Rawlani Vinay, Fiuk Julia, Johnson Sarah A, Buck Donald W, Hirsch Elliot, Hansen Nora, Khan Seema, Fine Neil A, Kim John Ys
Division of Surgery, Feinberg School of Medicine, Northwestern University, Chicago, Illinois, USA.
Can J Plast Surg. 2011 Winter;19(4):129-33. doi: 10.1177/229255031101900410.
The indications for nipple-sparing mastectomy (NSM) are broadening as more breast surgeons appreciate the utility of preserving the nipple-areolar complex. A number of incision locations are available to the mastectomy surgeon, including inframammary, lateral and periareolar approaches. The present study investigated the effect of these three incisions on reconstructive outcomes; specifically, nipple necrosis.
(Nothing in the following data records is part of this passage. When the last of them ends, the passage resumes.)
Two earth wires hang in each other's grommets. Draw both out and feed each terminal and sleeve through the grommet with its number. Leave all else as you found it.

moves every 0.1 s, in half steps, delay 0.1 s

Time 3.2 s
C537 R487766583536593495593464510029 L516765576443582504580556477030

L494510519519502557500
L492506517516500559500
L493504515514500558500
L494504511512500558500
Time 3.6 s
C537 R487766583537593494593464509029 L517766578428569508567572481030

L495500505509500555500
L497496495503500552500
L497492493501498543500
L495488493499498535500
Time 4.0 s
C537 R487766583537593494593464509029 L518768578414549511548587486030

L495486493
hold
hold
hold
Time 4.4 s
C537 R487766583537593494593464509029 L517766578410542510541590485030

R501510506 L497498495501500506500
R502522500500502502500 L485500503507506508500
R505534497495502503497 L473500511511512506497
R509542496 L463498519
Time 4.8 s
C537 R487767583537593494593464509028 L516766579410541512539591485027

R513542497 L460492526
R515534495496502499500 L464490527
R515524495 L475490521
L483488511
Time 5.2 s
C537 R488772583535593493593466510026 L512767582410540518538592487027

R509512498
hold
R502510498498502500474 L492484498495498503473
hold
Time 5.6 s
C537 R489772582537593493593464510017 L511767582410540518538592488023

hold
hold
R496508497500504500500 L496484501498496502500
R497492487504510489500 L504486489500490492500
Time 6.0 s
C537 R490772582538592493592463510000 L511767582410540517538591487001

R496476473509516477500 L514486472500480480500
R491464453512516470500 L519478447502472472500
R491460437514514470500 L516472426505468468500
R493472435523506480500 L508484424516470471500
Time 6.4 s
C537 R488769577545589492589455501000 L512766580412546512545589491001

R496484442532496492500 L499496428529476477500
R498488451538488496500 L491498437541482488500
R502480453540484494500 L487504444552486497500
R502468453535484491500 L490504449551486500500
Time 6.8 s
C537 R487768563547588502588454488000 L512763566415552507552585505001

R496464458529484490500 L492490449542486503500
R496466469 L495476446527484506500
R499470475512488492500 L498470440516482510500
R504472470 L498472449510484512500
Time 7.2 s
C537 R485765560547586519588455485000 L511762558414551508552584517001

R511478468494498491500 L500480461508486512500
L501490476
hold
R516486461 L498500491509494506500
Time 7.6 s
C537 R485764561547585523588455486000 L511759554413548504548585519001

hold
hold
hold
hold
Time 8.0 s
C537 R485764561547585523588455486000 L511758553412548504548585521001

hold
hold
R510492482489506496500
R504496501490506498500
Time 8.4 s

A single-centre, retrospective review of 37 breast NSM reconstructions treated with immediate tissue expander reconstruction with acellular dermis between 2007 and 2008 was performed. The primary outcome was the incidence of nipple necrosis associated with periareolar, lateral and inframammary incisions. Secondary outcomes were the effects of radiation, chemotherapy and breast size on nipple necrosis.
Thirty-seven breast procedures performed on 20 patients were included in the present study. Periareolar incisions were used in 21 cases, lateral incisions in 14 and inframammary incisions in two. The periareolar incision was associated with a significantly higher incidence of nipple necrosis compared with lateral or inframammary incisions (38.1% versus 6.3%, P=0.028). Patients receiving breast radiation (45.5% versus 15.4%, P=0.066) and those with larger breast size (540.4 g versus 425.7 g, P=0.130) also demonstrated a modest trend toward an increased rate of nipple necrosis.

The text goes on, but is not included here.